Corracloona Court Tomb is located on a slope overlooking the northern tip of Lough MacNean, 3.3 km (2 miles) southeast of Kiltyclogher.

==History==

Corracloona Court Tomb was built c. 2000–1500 BC, in the early Bronze Age.

It is locally known as Prince Connell's Grave (Irish: Feart Chonaill Flaith). There are several nobles of this name in Irish legend; the most likely candidate is Conall Gulban, 5th-century founder of the Cenél Conaill. However, another legend places Conall Gulban's grave at the dolmen at Fenagh. In any case, both Corracloona and Fenagh monuments are thousands of years older than Conall Gulban.
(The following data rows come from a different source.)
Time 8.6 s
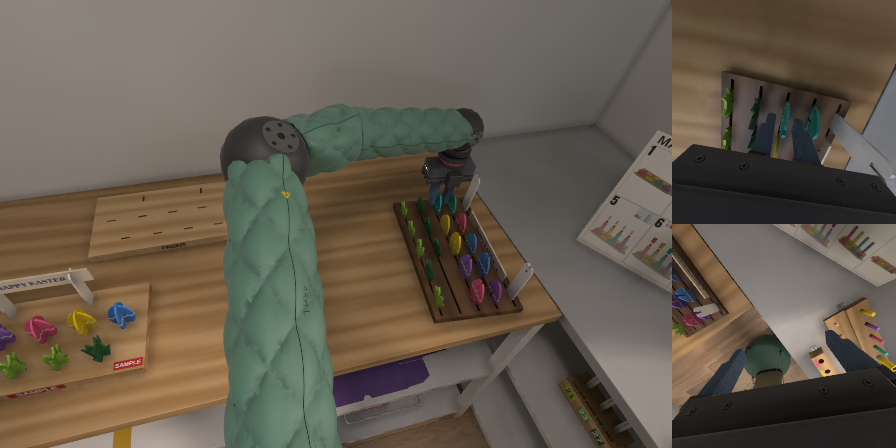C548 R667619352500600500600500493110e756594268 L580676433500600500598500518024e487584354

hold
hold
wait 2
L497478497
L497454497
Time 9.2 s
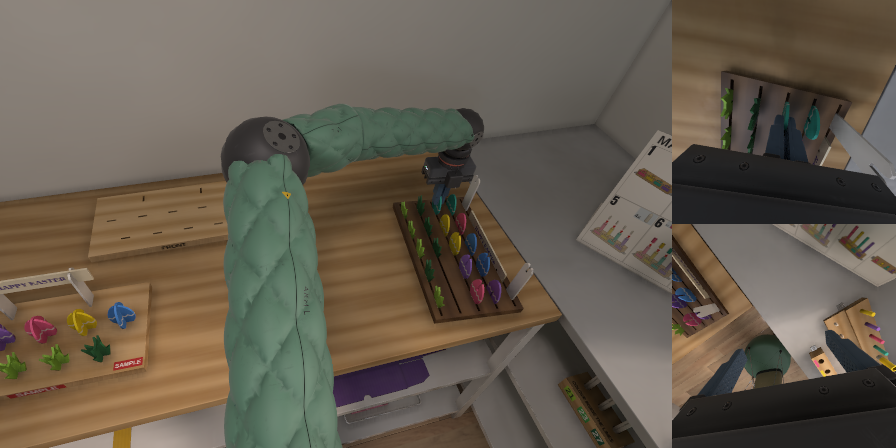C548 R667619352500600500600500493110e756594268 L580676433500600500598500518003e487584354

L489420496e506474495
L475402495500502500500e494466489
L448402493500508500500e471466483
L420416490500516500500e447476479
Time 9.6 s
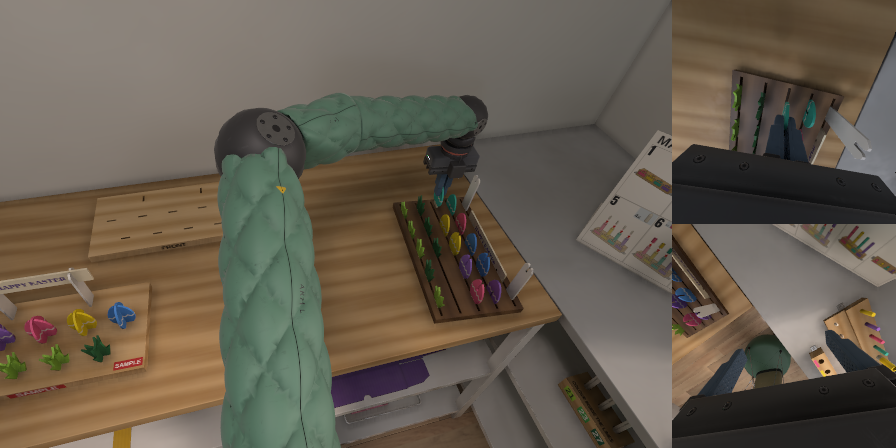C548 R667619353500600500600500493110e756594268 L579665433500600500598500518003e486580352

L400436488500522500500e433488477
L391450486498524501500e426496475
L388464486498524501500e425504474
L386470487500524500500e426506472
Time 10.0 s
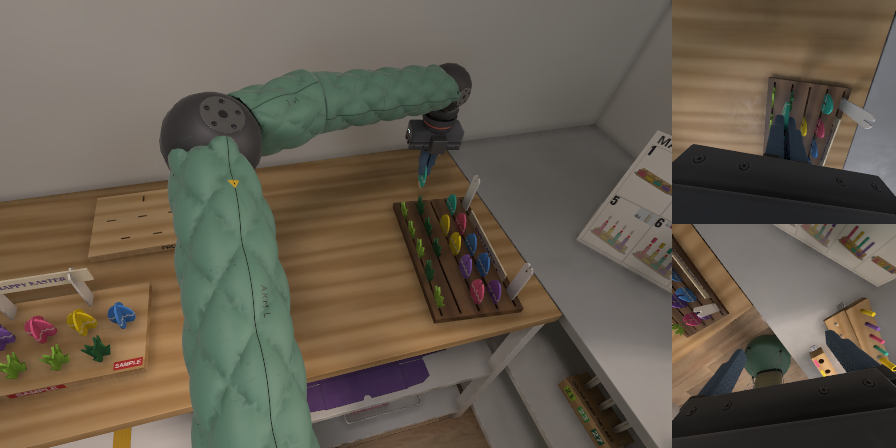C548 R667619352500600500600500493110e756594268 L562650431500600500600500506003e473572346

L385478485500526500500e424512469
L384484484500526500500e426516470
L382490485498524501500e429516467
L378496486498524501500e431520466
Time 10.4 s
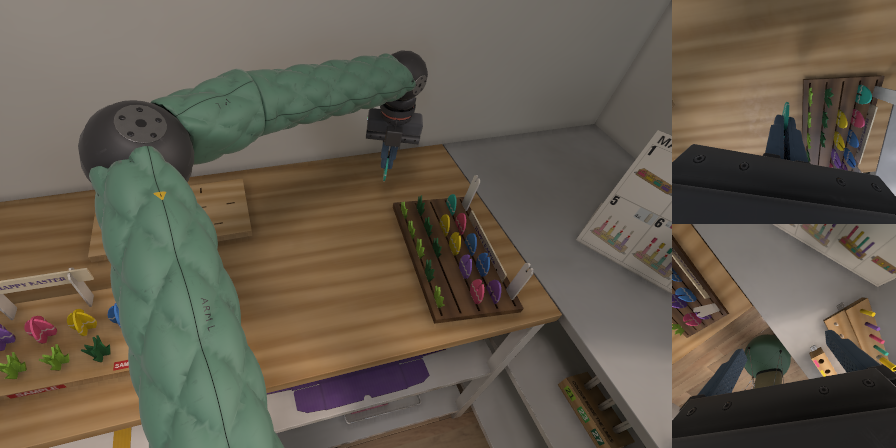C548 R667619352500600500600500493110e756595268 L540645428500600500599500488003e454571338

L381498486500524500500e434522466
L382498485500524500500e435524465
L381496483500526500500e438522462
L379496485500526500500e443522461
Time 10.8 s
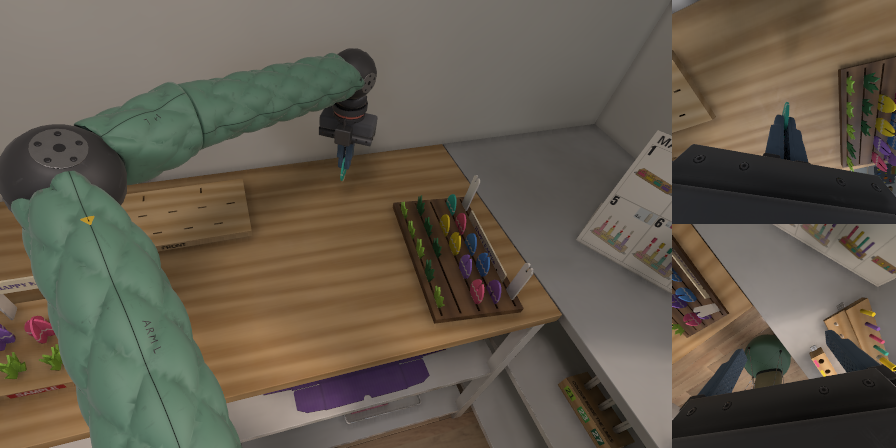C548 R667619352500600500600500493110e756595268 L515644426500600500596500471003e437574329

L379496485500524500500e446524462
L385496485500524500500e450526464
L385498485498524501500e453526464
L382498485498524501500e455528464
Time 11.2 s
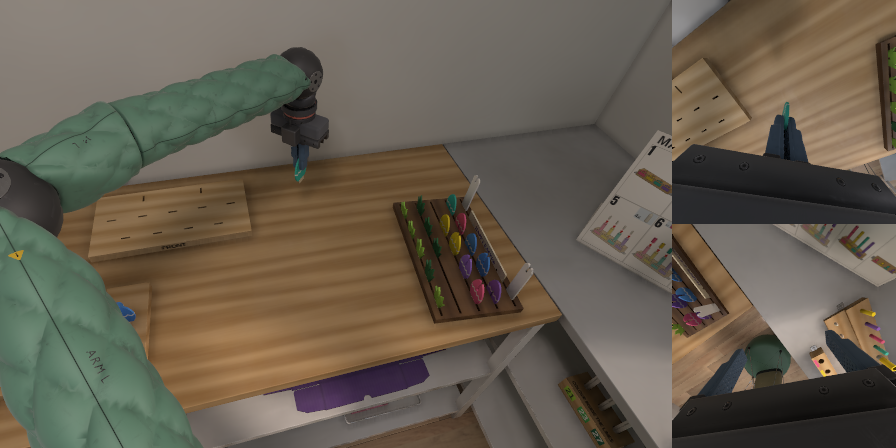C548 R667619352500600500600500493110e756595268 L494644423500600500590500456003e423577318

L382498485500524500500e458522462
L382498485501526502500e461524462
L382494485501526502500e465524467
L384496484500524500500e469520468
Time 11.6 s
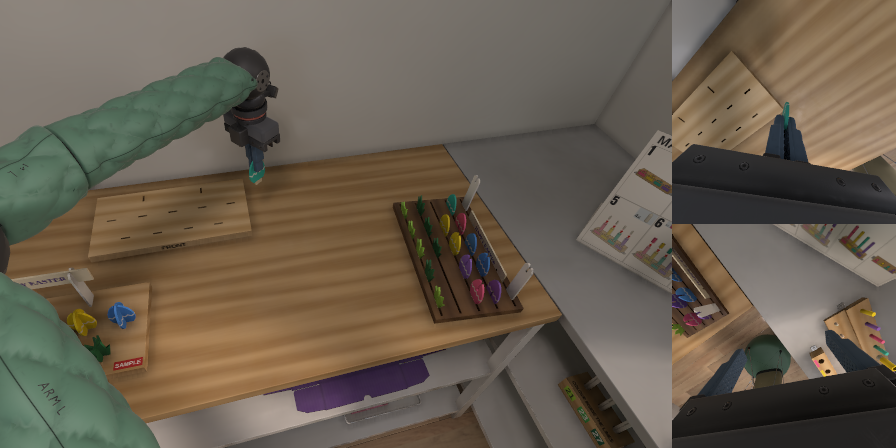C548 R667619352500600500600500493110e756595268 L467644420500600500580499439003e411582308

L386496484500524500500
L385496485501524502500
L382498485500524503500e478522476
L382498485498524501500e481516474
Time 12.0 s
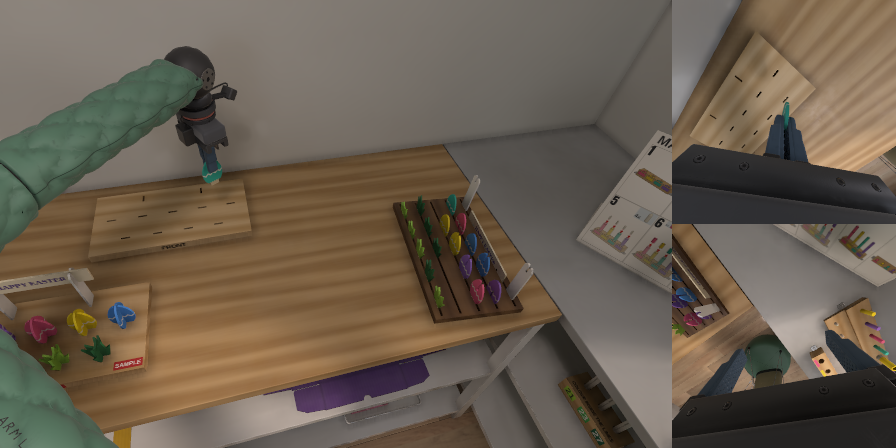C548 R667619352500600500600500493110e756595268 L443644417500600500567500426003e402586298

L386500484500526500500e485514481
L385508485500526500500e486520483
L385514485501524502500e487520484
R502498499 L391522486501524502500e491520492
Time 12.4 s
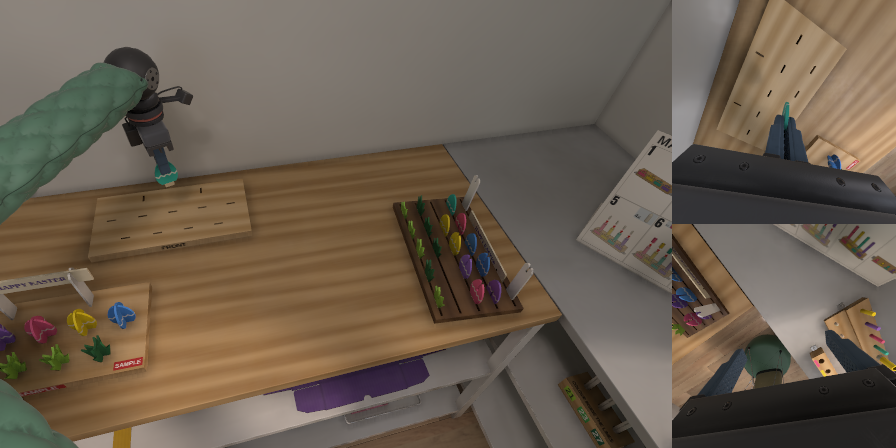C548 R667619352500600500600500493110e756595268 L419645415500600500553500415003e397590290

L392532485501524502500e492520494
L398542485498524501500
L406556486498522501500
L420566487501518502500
It was first excavated in 1953.

==Description==

Prince Connell's Grave is usually described as a court tomb (court cairn), although some see it as a dolmen (portal tomb) or Wedge-shaped gallery grave (wedge tomb). It has a small forecourt (1.5 m wide) and only one burial chamber (2 × 3.5 m), with a large slab separating the two. This slab has a large hole in the bottom, called a "kennel-hole"; this is similar to some tombs in southern France, and may have been used to add additional burials, speak to the dead or leave offerings. However, the hole could be an accidental break.